Article 13. Further rules on the operations of the board
Board members shall familiarize themselves with and be bound by the provisions of laws and regulations applicable to non-profit organizations, and by Sjálfsbjörg's specific rules on the handling of confidential information.
Article 14. Changes to the Board's Rules of Procedure
Only the board can make changes to these operating procedures. Changes to the operating procedures require the approval of a simple majority of the board. It is advisable that these operating procedures be reviewed annually.

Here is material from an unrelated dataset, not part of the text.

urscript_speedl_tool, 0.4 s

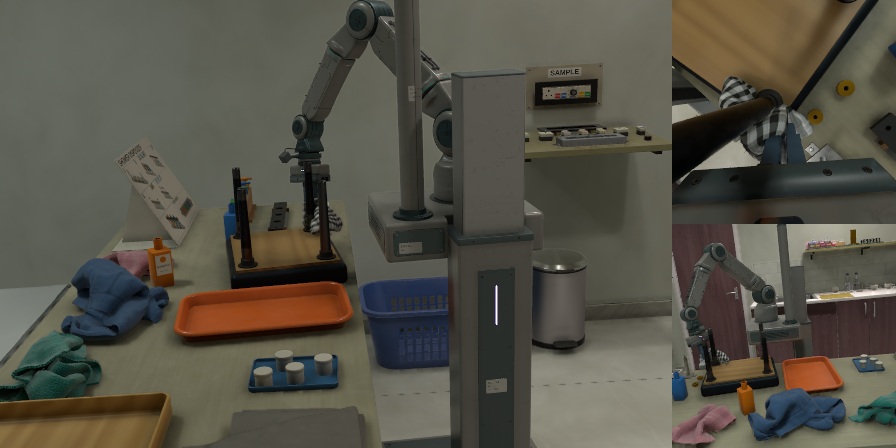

Article 15. Custody and Handling of Operating Procedures
The rules of procedure shall be presented at the first board meeting after the annual general meeting, and considered and approved at the next subsequent meeting. The rules of procedure, with any amendments made, shall be kept with the minutes of the second board meeting following the annual general meeting. The minutes must record that the board members have read and approved these rules.
The newly elected board shall establish its own operating procedures or confirm the outgoing board's operating procedures with approval at a board meeting.
A copy of the bylaws and regulations of Sjálfsbjörg, as in effect at any given time, shall be provided to the board members, the executive director, and the auditors of Sjálfsbjörg. In addition, the bylaws shall be published on Sjálfsbjörg's website.